A healthy and diverse press environment could hold the Government to account for its lack of leadership, whilst looking to avoid national division over genuine responses to the "black swan" event of our lifetime — not well-off pundits like Peter Van Onselen channelling the plagues of ancient Rome and the lamentations of the Caesars.
There are a lot of people who can’t work from home, who cry in the supermarkets over the price of Lebanese cucumbers — their lamentations are the ones that should matter. With the possibility recent Morrison failures could be fatal, there are signs that the Murdoch alliance and its mythological "protector" status of the Liberal National Party are starting to show signs of fatigue.
It may look to enter its most uncanny form — salvaging its relationship with the Australian Labor Party. This about-face is a rare occurrence in the somewhat cyclical nature of the Murdoch apparatus, not seen since Kevin Rudd made the necessary arrangements in '07, not something that fits the narrative. It might be worth watching this space.
With the declining presence of working-class journalists and their unique social contributions, sons and daughters of managerial elites do not have the socio-cultural reference points they need to make balanced observations of our society, nor the counterweight from colleagues who can provide it.
A blindsided journalism has been unable to capture the disenfranchisement of broad sections of the population and the dire state of our democracy due to the failures of the political class.

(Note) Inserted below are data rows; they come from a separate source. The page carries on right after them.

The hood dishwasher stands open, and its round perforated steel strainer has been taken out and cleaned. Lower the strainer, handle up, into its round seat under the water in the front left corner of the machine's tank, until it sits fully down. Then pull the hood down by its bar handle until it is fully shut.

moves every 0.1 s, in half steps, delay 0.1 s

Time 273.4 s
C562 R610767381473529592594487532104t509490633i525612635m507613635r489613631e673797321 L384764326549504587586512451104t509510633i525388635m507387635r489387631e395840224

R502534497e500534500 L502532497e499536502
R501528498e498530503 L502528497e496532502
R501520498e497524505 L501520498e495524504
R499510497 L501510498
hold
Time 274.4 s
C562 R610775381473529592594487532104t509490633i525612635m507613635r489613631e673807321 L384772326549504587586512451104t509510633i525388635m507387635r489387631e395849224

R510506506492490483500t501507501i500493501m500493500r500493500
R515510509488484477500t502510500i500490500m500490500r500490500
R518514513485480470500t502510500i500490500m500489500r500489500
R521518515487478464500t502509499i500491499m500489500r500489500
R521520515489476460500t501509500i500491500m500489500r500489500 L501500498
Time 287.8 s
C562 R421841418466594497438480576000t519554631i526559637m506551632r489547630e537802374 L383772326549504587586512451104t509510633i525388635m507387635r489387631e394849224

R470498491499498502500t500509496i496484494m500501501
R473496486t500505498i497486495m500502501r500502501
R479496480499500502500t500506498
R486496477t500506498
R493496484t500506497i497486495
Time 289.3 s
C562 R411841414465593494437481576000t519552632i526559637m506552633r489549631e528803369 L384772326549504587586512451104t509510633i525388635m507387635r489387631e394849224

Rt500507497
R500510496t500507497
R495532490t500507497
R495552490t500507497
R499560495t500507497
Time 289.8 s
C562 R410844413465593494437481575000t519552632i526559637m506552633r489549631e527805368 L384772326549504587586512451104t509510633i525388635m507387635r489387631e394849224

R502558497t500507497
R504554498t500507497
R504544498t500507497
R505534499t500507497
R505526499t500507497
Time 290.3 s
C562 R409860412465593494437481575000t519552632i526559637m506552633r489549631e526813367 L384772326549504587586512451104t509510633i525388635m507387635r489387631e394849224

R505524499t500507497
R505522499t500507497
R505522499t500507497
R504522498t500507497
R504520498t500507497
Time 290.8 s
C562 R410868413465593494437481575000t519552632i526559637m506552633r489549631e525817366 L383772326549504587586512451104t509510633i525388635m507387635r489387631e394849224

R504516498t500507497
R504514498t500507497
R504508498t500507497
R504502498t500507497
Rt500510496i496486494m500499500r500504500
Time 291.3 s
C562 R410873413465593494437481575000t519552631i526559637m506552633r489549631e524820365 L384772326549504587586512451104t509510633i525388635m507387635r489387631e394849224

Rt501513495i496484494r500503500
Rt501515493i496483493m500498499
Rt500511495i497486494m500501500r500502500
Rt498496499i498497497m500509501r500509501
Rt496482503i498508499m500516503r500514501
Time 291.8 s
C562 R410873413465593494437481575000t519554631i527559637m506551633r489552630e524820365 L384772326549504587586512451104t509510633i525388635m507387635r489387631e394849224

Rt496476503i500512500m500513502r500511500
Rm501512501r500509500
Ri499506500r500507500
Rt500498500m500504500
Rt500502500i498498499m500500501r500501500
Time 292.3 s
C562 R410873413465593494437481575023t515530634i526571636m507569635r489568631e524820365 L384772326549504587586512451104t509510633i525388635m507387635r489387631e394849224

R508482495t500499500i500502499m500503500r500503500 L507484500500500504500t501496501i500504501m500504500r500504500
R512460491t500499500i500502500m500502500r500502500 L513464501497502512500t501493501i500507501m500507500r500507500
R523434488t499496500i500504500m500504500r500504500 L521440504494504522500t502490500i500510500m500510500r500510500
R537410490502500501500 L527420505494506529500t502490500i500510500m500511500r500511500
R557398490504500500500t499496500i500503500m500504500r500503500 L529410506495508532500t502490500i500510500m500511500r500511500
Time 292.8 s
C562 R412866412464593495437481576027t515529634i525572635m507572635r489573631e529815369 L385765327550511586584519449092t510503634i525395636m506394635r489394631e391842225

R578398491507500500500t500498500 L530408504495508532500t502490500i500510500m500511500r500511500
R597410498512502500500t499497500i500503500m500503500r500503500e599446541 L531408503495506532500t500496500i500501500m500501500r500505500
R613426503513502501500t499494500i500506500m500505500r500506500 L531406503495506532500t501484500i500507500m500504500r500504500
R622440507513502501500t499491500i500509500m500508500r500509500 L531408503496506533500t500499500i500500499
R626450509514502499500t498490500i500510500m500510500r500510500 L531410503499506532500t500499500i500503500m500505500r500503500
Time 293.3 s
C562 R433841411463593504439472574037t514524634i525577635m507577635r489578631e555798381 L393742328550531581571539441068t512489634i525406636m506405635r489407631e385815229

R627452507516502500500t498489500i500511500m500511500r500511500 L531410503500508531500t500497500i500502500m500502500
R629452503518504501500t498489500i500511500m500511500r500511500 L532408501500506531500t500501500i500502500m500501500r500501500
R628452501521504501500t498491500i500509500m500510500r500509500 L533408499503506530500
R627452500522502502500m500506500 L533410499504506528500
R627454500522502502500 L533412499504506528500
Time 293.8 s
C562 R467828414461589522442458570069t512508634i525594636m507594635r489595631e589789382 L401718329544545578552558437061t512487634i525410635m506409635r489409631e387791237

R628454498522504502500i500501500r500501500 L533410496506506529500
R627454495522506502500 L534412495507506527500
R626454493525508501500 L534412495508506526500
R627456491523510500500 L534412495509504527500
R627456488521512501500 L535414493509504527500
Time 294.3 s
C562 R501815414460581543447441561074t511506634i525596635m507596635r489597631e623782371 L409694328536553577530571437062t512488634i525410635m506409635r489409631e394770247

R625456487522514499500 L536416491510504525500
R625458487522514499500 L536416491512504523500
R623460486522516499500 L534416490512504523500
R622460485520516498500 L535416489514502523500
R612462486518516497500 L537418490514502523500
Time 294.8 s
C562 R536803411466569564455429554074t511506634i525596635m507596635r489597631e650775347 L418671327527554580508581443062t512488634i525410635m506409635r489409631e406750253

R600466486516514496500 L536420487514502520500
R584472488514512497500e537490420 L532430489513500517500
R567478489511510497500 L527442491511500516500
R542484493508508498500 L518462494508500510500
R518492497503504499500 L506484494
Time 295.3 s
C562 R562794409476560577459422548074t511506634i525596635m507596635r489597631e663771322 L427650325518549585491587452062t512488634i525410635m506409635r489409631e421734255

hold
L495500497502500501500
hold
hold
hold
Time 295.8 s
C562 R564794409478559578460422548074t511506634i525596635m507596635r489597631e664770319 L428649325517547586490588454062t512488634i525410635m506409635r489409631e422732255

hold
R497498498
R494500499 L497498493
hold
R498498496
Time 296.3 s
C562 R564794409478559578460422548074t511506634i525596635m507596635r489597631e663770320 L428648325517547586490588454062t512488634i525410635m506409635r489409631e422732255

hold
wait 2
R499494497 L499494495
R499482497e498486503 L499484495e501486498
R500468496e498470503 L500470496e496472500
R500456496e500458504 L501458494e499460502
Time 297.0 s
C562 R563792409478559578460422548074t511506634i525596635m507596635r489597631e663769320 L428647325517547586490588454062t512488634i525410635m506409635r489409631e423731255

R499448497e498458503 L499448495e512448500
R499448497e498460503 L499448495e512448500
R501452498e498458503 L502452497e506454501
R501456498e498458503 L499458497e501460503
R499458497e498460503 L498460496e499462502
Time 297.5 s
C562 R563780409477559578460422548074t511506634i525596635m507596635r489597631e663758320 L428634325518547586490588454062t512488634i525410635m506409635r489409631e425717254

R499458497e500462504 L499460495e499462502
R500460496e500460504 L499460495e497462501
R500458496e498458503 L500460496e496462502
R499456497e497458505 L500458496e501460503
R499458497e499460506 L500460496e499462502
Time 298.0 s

The nation would benefit from a more diverse media representation across class barriers, encouraging, more importantly, a more diverse representation across class barriers in Canberra.
The lack of economic, cultural and ideological diversity in journalists has overseen a rise in political corruption, scandal in this country’s politics, bad faith in the population and the reticence to meaningfully address it.
The challenges of COVID-19 have illuminated the societal issues that rise from careless and inconsistent messaging, the responsibility of those who deliver it and the lack of voices to represent the vast number of Australians under duress.
This comes at the expense of our democracy and everything we need to achieve as a common people, at a time that needs national imperatives to meet existential challenges with climate change and COVID-19. The lethargic and uninspired leadership in this country combined with the complicit press apparatus that perpetuates it is the centre of decay and rancour that has permeated the political class in Australia.
The lack of working-class voices in Australian media is no secret these days. An article by comedian and author Nelly Thomas laments the loss of this important social component and the balance and insight it can bring to privileged journalists in the media.
This loss is clearly observed now in the transmigration of journalists within the concentrated media landscape, as former Murdoch’s go to ABC and former ABC’s go to Nine-Fairfax, the working class get squeezed out, the ideas are extruded based on methods learned from a Murdoch tenure or a Channel 10 graduate program, no longer through working-class cadetships and valid lived experience.